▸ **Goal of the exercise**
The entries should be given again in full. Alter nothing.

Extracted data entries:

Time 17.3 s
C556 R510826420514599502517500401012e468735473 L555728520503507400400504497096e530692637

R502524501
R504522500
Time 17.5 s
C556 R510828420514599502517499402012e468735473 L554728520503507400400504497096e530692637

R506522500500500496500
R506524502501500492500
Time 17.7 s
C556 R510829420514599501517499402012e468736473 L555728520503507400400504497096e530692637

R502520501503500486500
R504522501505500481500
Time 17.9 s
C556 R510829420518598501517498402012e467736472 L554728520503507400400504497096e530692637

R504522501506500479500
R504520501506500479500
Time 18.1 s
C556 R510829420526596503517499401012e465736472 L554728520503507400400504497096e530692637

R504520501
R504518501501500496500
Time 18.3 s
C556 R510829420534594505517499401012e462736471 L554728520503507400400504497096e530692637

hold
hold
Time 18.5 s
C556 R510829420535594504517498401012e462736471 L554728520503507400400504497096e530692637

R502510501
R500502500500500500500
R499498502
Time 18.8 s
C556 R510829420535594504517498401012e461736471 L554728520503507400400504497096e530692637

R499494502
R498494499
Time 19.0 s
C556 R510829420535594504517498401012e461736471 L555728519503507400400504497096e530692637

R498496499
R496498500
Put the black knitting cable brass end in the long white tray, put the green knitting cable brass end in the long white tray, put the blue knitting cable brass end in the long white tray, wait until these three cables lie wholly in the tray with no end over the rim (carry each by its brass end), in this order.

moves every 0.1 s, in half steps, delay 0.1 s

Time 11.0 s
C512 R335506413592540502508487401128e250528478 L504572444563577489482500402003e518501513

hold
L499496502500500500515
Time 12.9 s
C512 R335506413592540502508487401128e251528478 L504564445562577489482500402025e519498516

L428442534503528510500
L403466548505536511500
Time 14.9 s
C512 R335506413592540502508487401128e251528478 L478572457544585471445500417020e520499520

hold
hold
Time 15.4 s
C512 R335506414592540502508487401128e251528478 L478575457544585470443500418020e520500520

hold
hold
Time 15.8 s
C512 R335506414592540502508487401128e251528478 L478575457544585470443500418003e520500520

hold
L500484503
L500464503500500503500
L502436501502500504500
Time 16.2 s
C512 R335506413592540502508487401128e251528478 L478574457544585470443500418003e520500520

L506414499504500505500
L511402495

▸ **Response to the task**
Time 17.3 s
C556 R510826420514599502517500401012e468735473 L555728520503507400400504497096e530692637

R502524501
R504522500
Time 17.5 s
C556 R510828420514599502517499402012e468735473 L554728520503507400400504497096e530692637

R506522500500500496500
R506524502501500492500
Time 17.7 s
C556 R510829420514599501517499402012e468736473 L555728520503507400400504497096e530692637

R502520501503500486500
R504522501505500481500
Time 17.9 s
C556 R510829420518598501517498402012e467736472 L554728520503507400400504497096e530692637

R504522501506500479500
R504520501506500479500
Time 18.1 s
C556 R510829420526596503517499401012e465736472 L554728520503507400400504497096e530692637

R504520501
R504518501501500496500
Time 18.3 s
C556 R510829420534594505517499401012e462736471 L554728520503507400400504497096e530692637

hold
hold
Time 18.5 s
C556 R510829420535594504517498401012e462736471 L554728520503507400400504497096e530692637

R502510501
R500502500500500500500
R499498502
Time 18.8 s
C556 R510829420535594504517498401012e461736471 L554728520503507400400504497096e530692637

R499494502
R498494499
Time 19.0 s
C556 R510829420535594504517498401012e461736471 L555728519503507400400504497096e530692637

R498496499
R496498500
Put the black knitting cable brass end in the long white tray, put the green knitting cable brass end in the long white tray, put the blue knitting cable brass end in the long white tray, wait until these three cables lie wholly in the tray with no end over the rim (carry each by its brass end), in this order.

moves every 0.1 s, in half steps, delay 0.1 s

Time 11.0 s
C512 R335506413592540502508487401128e250528478 L504572444563577489482500402003e518501513

hold
L499496502500500500515
Time 12.9 s
C512 R335506413592540502508487401128e251528478 L504564445562577489482500402025e519498516

L428442534503528510500
L403466548505536511500
Time 14.9 s
C512 R335506413592540502508487401128e251528478 L478572457544585471445500417020e520499520

hold
hold
Time 15.4 s
C512 R335506414592540502508487401128e251528478 L478575457544585470443500418020e520500520

hold
hold
Time 15.8 s
C512 R335506414592540502508487401128e251528478 L478575457544585470443500418003e520500520

hold
L500484503
L500464503500500503500
L502436501502500504500
Time 16.2 s
C512 R335506413592540502508487401128e251528478 L478574457544585470443500418003e520500520

L506414499504500505500
L511402495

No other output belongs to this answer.